Saw backside of Jericho and observed the curves and thought about what might lie upon the inside and whether the present would be an accurate reflection of memory or if it might prove to be different.
It could be that which I remember as being amazing is less than that now because time changes everything or it could be just as good and maybe even better.
The song in my head and heart says as good or better but the time in which a man might go spelunking and or simple exploring hasn’t presented itself yet so speculation has been all that has been allowed.
Been doing a significant amount of thinking, even for me and have wondered if the writers I admire most write their stories as I do by gut or if they build an outline.
Wondered if maybe I ought to build such an outline as it might provide a clearer path to follow and have found myself laughing because every time I have tried to build such a thing circumstances have forced my hand.
Sometimes I delete comments people make on my Facebook posts and sometimes I delete comments people make here.
Occasionally people write me angry notes, emails and or text messages demanding I allow them to speak.
I rarely acknowledge their remarks and if I do respond it is often with flames and vigor.
You are in my virtual home and though I will do my best to be a good host I am not under any obligation to let you say whatever you wish.
If I find it offensive or think it is offensive to others I might choose to delete it.
It is not because I require safe spaces because I have a thick skin but because it is my fucking online home and I make arbitrary rules that require no explanation.
Count that double if you try to interpret or justify the demented, deranged and delusional rantings of the profoundly dumb.
The symbol of the sickness and infection that has taken center stage here shouldn’t require interpretation.
He should be able to speak clearly and if he can’t he needs to get the fuck out. This isn’t a Talmudic discussion.
I am not looking to see how Rashi or the Rambam interpreted a particular gemara and if I was I would be ok with it because I expect that.
It is not ok in this situation or circumstance. It is infuriating, disturbing and disgusting primarily because 0f the deplorable dunces who deign disdain for law ok for the dummy and not for others.
Why they can’t see the incongruence of claiming we are a nation of laws while allowing the Head Fool to dance around it blows me away and not as I wish.
I focused on exercises that would work my core, arms and back today.
Pulled, pushed and grunted through a significant amount of weight and then did 1.5 miles on the elliptical.
One of the kids at the gym asked me if I was sad or angry because they said my faces made it look as if it was so.
I said it might be both but didn’t elucidate further because I was irritated that no one who knows me has asked and irritated that such a childish thought pored through my head.
And then I thought about the 8,984,843 fights dad and I had while I was trying to prove I was my own man.
Some of those are reflected upon me now because I am the father and my own son is wrestling with who he is to become.
The clickety-clack of the machine next to me derailed that particular line of thought and I caught a glance of a partial reflection.
I saw muscles ripple and for a brief moment wondered if what I saw was accurate or a ghost from 25 years ago.
Tug Of War
Three thoughts float through my head.
I am nearing the end of pledging my fraternity and one of the actives tell me he has seen everyone else change but me.
Flash forward two years and I am part of the tug-of-war team and we are losing. We are getting dragged and some of the others are dropping the rope but I refuse.
Now I am starting to get pulled in a way that is unlikely to end the way I wish but I can’t quit.
Flash forward another two and I am listening to my rabbi talk about how no one changes or grows on Gilligan’s island and why we don’t want to live our lives like that.

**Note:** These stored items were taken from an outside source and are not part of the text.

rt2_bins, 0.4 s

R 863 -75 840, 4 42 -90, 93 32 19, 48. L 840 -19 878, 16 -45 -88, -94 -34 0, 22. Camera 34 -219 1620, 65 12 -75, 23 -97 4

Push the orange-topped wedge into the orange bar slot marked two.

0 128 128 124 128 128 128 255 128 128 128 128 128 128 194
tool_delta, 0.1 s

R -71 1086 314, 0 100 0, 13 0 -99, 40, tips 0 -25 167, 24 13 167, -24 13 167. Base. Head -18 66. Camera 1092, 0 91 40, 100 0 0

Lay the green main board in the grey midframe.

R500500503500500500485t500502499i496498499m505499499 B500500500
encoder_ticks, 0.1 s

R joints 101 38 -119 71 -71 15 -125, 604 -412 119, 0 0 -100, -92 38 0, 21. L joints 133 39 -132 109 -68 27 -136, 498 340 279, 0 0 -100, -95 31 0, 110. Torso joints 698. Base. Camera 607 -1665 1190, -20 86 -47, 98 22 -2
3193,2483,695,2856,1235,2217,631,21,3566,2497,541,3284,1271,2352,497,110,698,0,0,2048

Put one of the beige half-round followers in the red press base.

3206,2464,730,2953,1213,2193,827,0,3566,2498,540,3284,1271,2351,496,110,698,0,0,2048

Push forward several decades and I recognize the eyes, the hands and the feet but am not so sure about other parts.
I am still good about planting my feet and retaining my head. Still good at not being dragged along but wondering how much growth has taken place and whether there is ever a time where we say enough.

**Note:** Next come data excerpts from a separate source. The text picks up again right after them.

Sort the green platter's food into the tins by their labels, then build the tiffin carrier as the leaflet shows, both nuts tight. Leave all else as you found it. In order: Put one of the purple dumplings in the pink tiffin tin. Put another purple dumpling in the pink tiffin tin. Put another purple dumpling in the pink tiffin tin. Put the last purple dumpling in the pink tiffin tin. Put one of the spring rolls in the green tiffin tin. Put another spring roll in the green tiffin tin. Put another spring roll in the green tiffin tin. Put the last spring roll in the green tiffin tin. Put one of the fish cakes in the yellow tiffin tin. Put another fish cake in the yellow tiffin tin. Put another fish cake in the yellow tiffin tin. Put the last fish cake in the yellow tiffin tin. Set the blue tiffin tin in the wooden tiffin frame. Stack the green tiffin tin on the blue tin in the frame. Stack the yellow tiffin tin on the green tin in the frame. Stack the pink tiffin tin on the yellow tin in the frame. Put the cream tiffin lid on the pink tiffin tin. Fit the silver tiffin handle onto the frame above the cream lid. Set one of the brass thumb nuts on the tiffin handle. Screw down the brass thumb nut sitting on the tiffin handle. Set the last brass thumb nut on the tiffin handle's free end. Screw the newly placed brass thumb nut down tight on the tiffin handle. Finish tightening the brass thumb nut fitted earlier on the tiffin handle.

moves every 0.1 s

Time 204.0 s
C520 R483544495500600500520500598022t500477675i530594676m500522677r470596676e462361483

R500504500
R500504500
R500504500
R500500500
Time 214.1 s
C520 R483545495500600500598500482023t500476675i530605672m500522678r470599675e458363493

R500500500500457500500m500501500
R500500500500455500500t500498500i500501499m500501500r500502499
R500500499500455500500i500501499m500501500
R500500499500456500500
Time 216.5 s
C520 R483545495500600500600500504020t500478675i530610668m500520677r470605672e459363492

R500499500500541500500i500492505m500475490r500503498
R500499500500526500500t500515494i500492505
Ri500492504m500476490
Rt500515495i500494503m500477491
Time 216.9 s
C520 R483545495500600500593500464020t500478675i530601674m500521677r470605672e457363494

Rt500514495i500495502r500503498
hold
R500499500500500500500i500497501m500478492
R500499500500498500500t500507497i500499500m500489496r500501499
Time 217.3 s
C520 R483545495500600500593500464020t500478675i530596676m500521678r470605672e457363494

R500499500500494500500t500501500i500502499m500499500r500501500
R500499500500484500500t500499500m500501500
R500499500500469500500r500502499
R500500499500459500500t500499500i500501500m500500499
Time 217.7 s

A moment where we declare our heads stuffed to capacity.
There is a story I know. It is a great adventure that has a beginning, a middle and an end but I can’t figure out whether the middle has arrived or passed.
Surely the ending hasn’t been written yet, at least not according to my gut.
So I wonder if I sat with my favorite writers and asked them about their process, would they talk of outlines or writing until you know you have written it all.
I am standing outside, staring at the curves, thinking about the walls and what lies on the inside.